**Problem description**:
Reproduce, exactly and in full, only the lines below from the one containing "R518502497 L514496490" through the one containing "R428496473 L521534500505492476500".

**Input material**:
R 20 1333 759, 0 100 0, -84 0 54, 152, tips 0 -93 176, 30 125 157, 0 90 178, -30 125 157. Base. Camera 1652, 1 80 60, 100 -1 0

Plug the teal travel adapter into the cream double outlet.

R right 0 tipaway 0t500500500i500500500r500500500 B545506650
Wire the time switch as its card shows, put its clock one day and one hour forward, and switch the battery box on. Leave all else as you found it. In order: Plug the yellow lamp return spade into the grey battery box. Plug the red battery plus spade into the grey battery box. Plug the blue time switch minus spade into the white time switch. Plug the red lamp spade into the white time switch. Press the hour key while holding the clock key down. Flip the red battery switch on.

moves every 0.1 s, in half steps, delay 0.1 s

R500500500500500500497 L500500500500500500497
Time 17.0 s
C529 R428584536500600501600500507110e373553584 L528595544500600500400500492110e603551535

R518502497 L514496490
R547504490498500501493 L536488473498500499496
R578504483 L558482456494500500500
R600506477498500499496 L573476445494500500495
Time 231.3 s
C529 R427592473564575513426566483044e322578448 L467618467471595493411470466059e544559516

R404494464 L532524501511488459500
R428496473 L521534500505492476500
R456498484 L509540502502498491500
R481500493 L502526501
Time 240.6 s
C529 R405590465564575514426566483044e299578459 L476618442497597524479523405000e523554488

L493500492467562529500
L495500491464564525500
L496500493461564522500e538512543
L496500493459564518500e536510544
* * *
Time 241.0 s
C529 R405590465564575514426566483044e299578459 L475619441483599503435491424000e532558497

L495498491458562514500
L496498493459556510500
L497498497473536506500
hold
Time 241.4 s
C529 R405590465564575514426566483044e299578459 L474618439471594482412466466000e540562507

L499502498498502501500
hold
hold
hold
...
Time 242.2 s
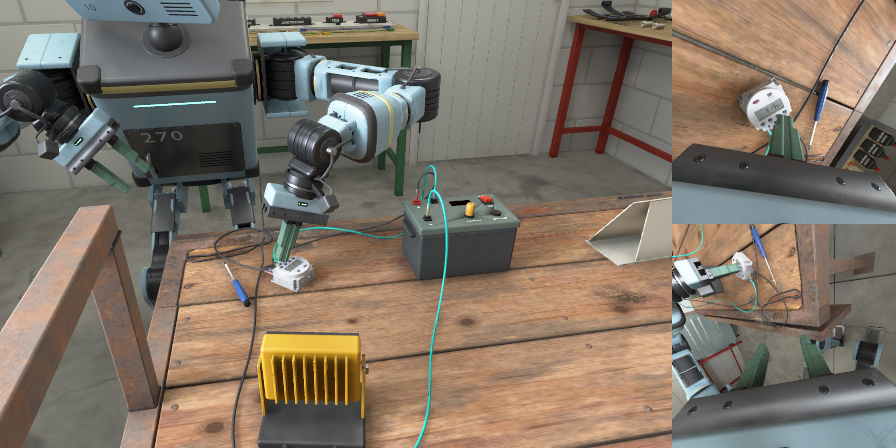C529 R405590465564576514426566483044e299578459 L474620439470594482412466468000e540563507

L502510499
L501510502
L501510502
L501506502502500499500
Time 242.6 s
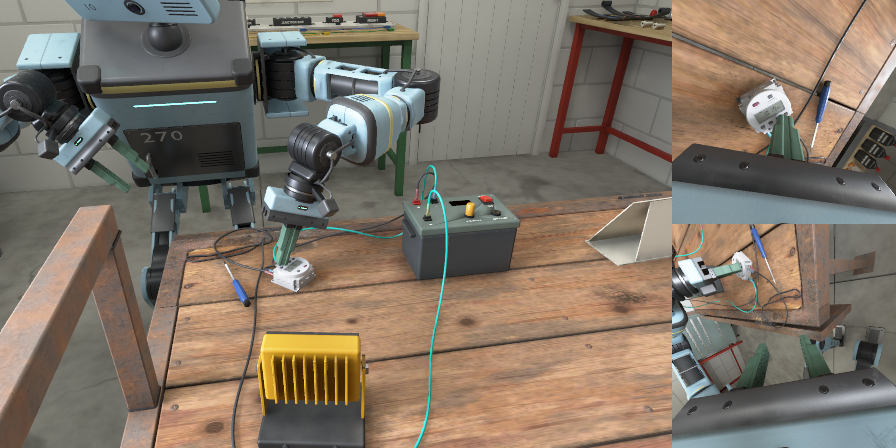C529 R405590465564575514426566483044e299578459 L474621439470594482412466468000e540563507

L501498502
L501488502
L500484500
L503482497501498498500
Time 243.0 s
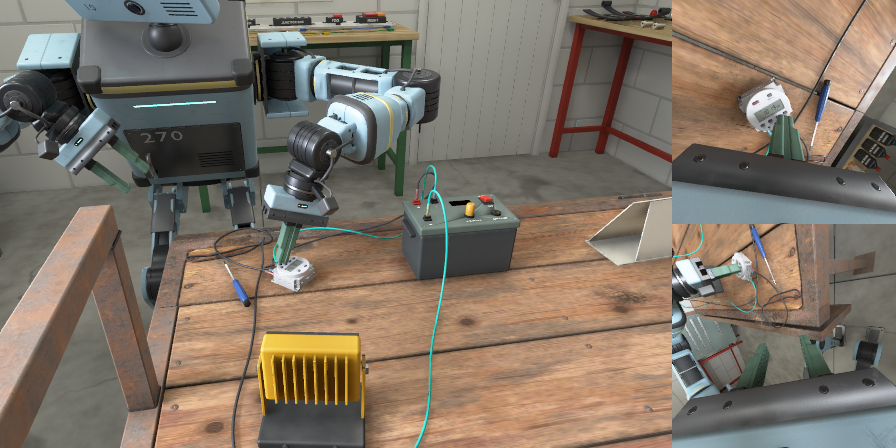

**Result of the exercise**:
R518502497 L514496490
R547504490498500501493 L536488473498500499496
R578504483 L558482456494500500500
R600506477498500499496 L573476445494500500495
Time 231.3 s
C529 R427592473564575513426566483044e322578448 L467618467471595493411470466059e544559516

R404494464 L532524501511488459500
R428496473 L521534500505492476500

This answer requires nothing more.